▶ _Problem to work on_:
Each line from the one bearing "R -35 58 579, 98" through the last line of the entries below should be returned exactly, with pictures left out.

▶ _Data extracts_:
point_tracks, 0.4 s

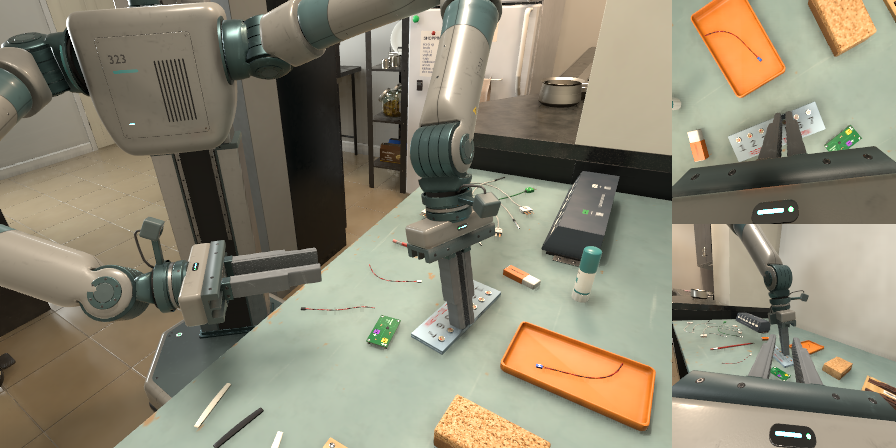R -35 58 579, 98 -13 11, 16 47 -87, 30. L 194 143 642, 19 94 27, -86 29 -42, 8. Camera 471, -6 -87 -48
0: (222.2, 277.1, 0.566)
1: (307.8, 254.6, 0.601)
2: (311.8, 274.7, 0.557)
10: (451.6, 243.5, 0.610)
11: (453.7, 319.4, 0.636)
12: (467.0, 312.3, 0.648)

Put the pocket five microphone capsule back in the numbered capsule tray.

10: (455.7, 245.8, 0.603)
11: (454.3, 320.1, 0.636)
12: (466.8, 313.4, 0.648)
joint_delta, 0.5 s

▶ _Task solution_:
R -35 58 579, 98 -13 11, 16 47 -87, 30. L 194 143 642, 19 94 27, -86 29 -42, 8. Camera 471, -6 -87 -48
0: (222.2, 277.1, 0.566)
1: (307.8, 254.6, 0.601)
2: (311.8, 274.7, 0.557)
10: (451.6, 243.5, 0.610)
11: (453.7, 319.4, 0.636)
12: (467.0, 312.3, 0.648)

Put the pocket five microphone capsule back in the numbered capsule tray.

10: (455.7, 245.8, 0.603)
11: (454.3, 320.1, 0.636)
12: (466.8, 313.4, 0.648)
joint_delta, 0.5 s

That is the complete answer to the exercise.